Domain Group has elevated technology to report directly into the CEO with the creation of a new chief technology officer role, filled by former Fairfax general manager of product solutions Mark Cohen.
Domain’s IT operations function was split out from its broader parent group Fairfax last year, and placed under the leadership of technology director Paul McManus.
McManus headed up a team of around 70 to 80 IT workers, and reported into Domain Group chief operating officer Tony Blamey.
But after a period of recent acquisitions - including online property portal AllHomes, data business PriceFinder, Australian Property Monitors and the Commerce Australia CRM for real estate agents - the group decided it needed a functional technology leader to unite and direct all these disparate elements.
It decided to elevate the technology function to report directly to Domain CEO Antony Catalano through the creation of a new chief technology officer position.
Two days into the job, Cohen now runs point for all technology within Domain’s various business groups, covering around 120 people.

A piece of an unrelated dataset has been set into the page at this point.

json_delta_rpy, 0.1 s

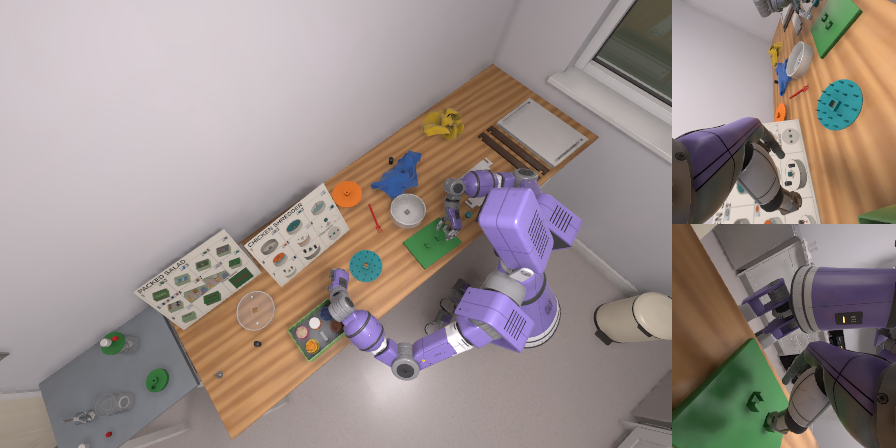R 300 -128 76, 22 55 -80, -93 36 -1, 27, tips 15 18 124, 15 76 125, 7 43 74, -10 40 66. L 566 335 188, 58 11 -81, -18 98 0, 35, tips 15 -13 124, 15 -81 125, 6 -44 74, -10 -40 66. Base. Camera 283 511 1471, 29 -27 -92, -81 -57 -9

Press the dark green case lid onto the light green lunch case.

McManus retains his position as head of technology for Domain, reporting into Cohen.
“Paul has been doing a brilliant job getting the Domain team to do agile properly, so it’s really about taking that goodness out to the whole business and creating a more unified portfolio of products,” Cohen told iTnews.
“And the second, and most exciting change, is that we now have a unified representation of technology at the CEO level.”

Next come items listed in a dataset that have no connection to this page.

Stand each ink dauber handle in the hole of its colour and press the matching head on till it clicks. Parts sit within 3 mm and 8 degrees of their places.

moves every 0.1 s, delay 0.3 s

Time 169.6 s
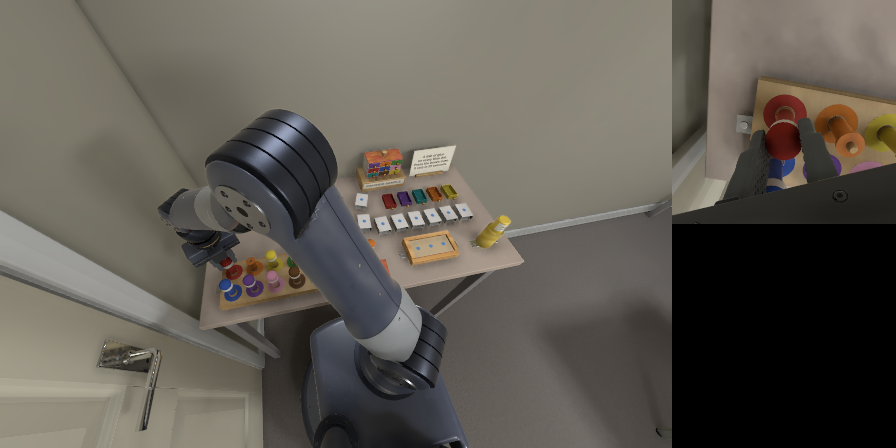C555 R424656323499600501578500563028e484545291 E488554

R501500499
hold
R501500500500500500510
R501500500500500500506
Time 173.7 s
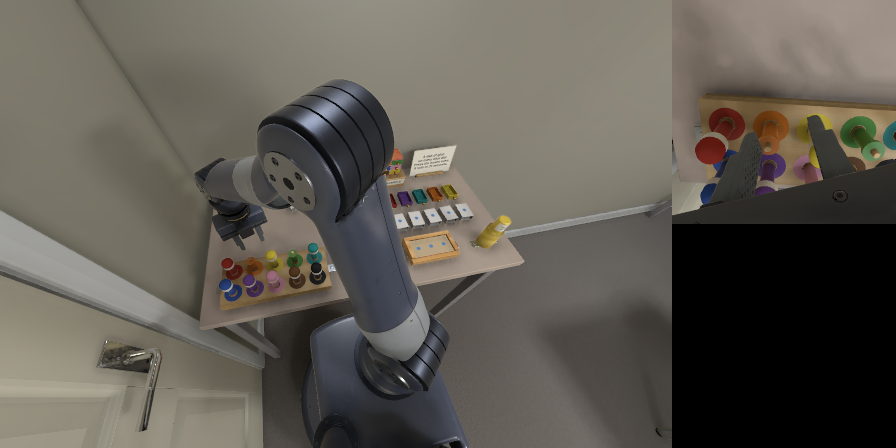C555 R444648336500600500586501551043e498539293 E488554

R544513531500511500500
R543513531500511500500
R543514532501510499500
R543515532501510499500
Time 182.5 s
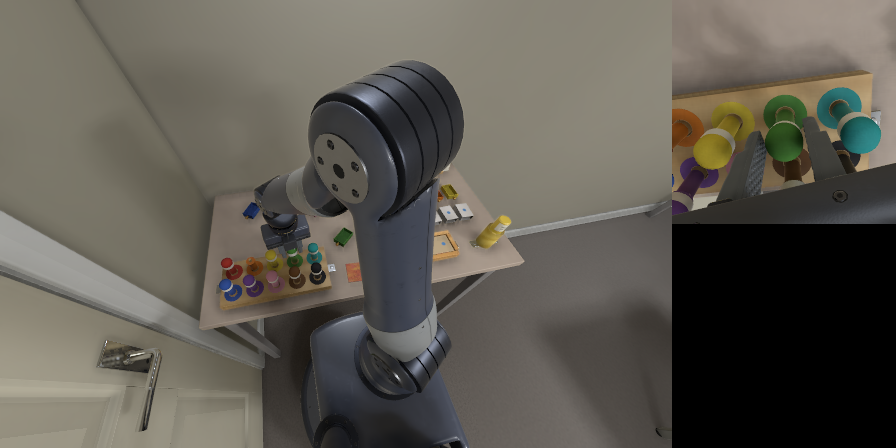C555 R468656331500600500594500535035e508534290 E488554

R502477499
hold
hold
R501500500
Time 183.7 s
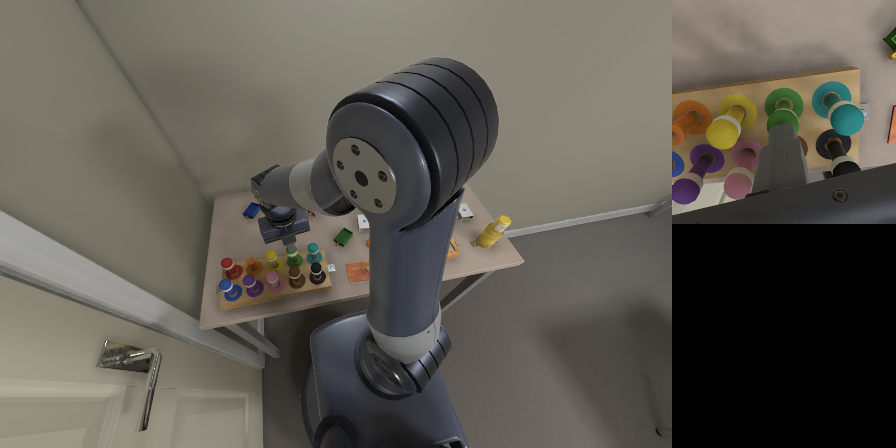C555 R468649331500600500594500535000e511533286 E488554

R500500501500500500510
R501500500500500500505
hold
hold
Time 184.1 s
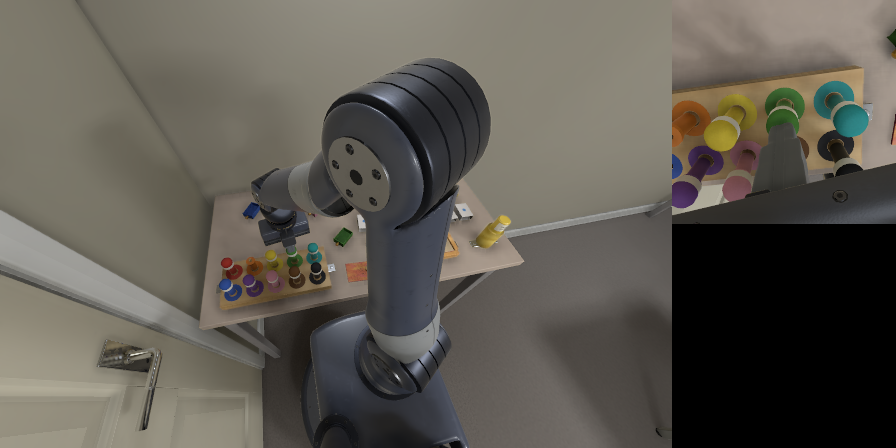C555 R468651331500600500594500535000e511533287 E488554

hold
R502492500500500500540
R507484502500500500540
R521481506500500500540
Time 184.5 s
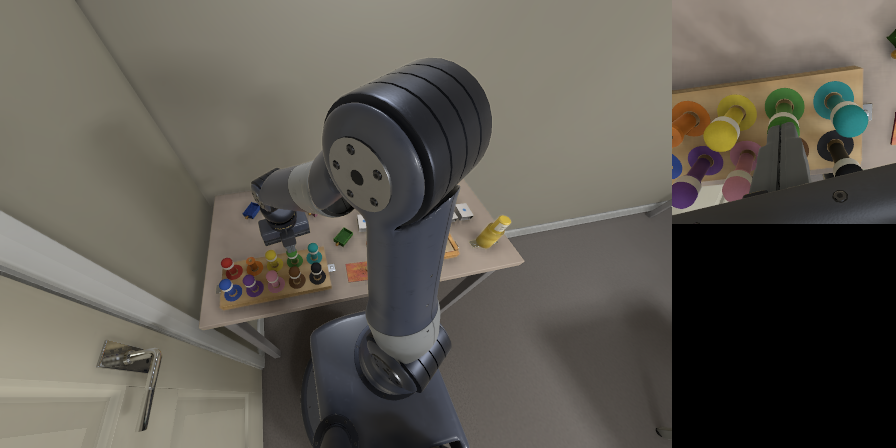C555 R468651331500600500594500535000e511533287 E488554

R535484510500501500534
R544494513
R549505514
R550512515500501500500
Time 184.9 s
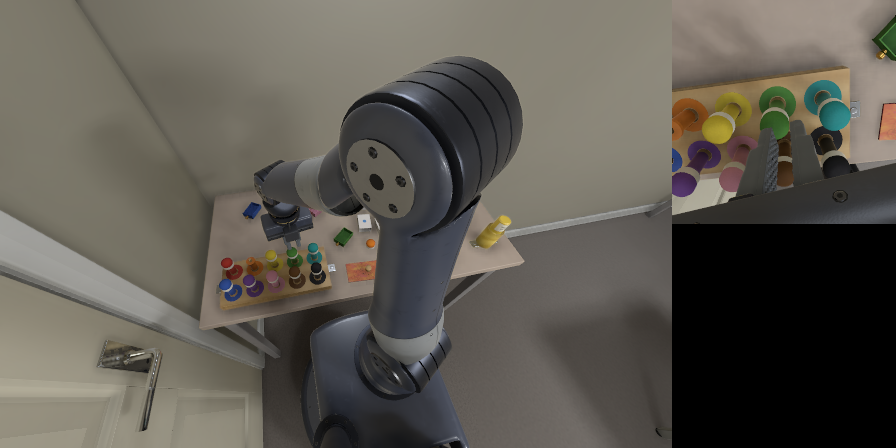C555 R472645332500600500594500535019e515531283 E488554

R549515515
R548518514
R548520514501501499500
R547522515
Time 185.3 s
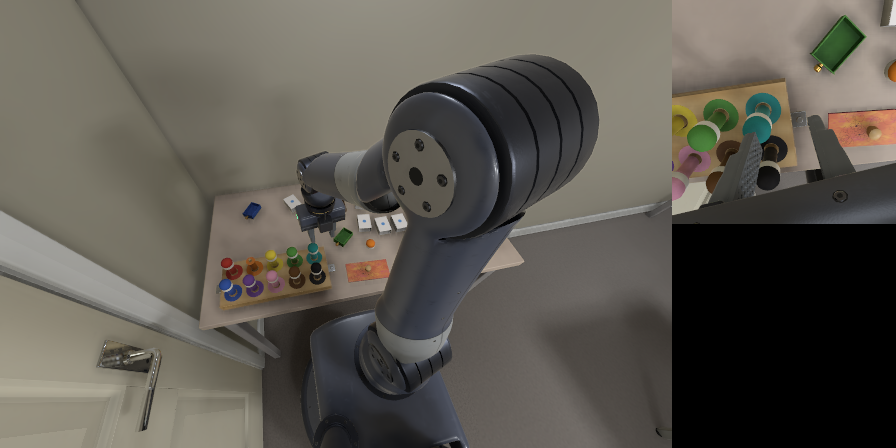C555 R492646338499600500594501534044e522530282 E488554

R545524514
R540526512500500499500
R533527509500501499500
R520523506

Cohen will work hand in hand - and quite literally side by side - with Domain’s new chief product officer Damon Pezaro, who was recently promoted to do a similar job to Cohen across the group’s product business.
“The primary function in Domain is one of delivering products. [Therefore] my role is very tightly coupled with the chief product officer. We’re going to be like twins for the forseeable future,” Cohen said.

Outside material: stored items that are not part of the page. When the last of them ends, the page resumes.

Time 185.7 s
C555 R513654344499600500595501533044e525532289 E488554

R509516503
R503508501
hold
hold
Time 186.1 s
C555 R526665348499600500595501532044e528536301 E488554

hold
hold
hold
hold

One of the first items on Cohen’s list is to expand the work done by McManus in getting the agile DevOps model of development embedded into the IT team out across the wider portfolio.
“My brief is to bring things together without slowing down the business. [How to do that] is the hundred million dollar question,” Cohen said.
“We won’t do anything sudden - we won’t put everyone in a core team tomorrow. My intention is to leave the teams embedded and follow the agile manner. We’ll probably be supplementing the teams more than anything, adding agile training, UI experience, etc.
“My experience at Fairfax has taught me a good thing about centralised versus embedded: centralised is optimised for cost, whereas embedded is optimised for speed to market.”
Also currently in development is a future roadmap for the IT function. But given he’s “only in day two” of the job, there’s still a lot more work to be done.
“We’re going to focus on user experience,” he said. “Not just on our sites but also in terms of interacting with customers and how we handle things like billing.”